1979 年 18 巻 p. 114-118
The control mechanism of glycolysis in human erythrocytes was analysed placing an emphasis upon the relationship between phosphofructokinase (PFK) activity and 2, 3-bisphosphoglycerate (2, 3-DPG) level. The blood sample was directly taken into a syringe containing the perchloric acid in order to minimize the changes in metabolite levels after venopuncture. Alterations in glycolysis in erythrocytes in the patients with hereditary eythrocyte PFK deficiency (PFK activity was 30% of normal control), diabetic ketoacidosis and chronic renal failure in acidosis were investigated by the enzymatic analysis of glycolytic intermediates and adenine nucleotides. The following results were obtained.
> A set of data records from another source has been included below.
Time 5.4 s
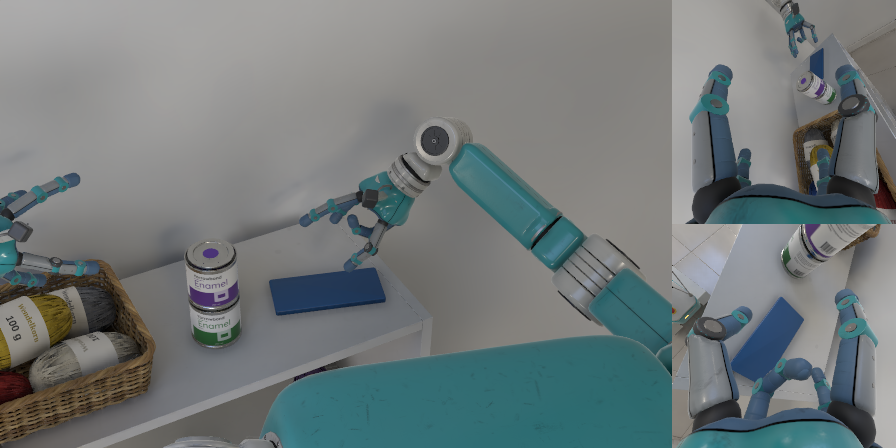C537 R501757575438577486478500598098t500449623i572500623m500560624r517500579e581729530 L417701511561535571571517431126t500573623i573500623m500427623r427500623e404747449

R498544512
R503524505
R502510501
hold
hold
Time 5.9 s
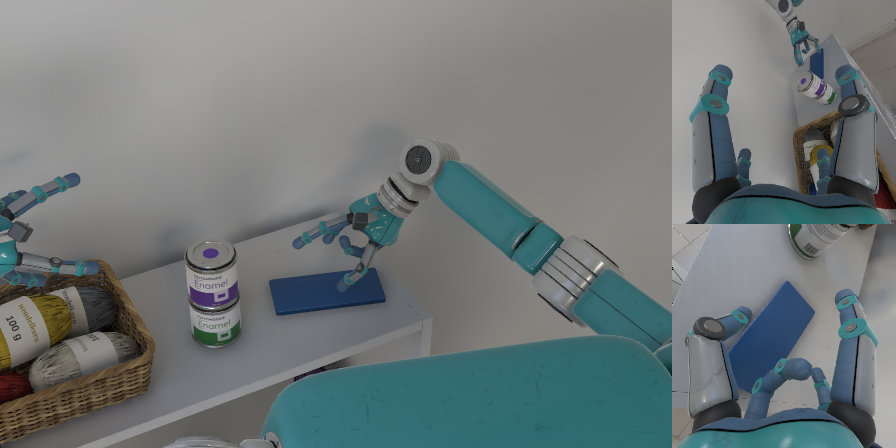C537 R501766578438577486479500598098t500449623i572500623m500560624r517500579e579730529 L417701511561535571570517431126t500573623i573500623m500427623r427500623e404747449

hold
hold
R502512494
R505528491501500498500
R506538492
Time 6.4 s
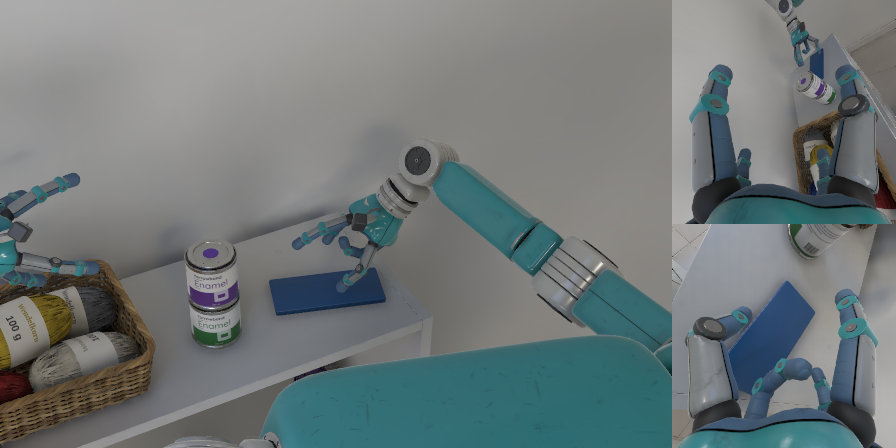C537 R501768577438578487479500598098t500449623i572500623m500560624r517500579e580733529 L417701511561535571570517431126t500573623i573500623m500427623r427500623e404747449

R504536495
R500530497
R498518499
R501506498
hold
1) In PFK deficiency, the levels of glucose-6-phosphate (G6P) and fructose-6-phosphate (F6P) were increased, while those of fructose-1, 6-bisphosphate (FDP), dihydroxyacetone phosphate (DHAP) plus glyceraldehyde-3-phosphate (GAP) and 2, 3-DPG were decreased.
2) In diabetic ketoacidosis, the level of F6P was significantly higher than normal control and levels of FDP, DHAP plus GAP, 2, 3-DPG and 3-phosphoglycerate were significantly lowered. In chronic renal failure, the similar patterns in the levels of glycolytic intermediates were demonstrated when the levels were compared with those of the non-azotemic patients with comparable anemia and reticulocytosis.
These findings indicate that glycolysis in erythrocytes in these genetic and aquired diseases is inhibited at PFK step. It was demonstrated in experiments using human erythrocyte suspension and purified PFK preparations that the inhibition in acidosis was mainly due to the increased hydrogen ion concentration. Thus, a reduction in erythrocyte PFK activity is caused not only by the hereditary defect of enzyme protein but also by the elevated concentration of hydrogen ion in blood. The marked fall in 2, 3-DPG level is caused by the reduction of PFK activity in erythrocytes, indicating an important role of this enzyme in the regulation of the 2, 3-DPG level.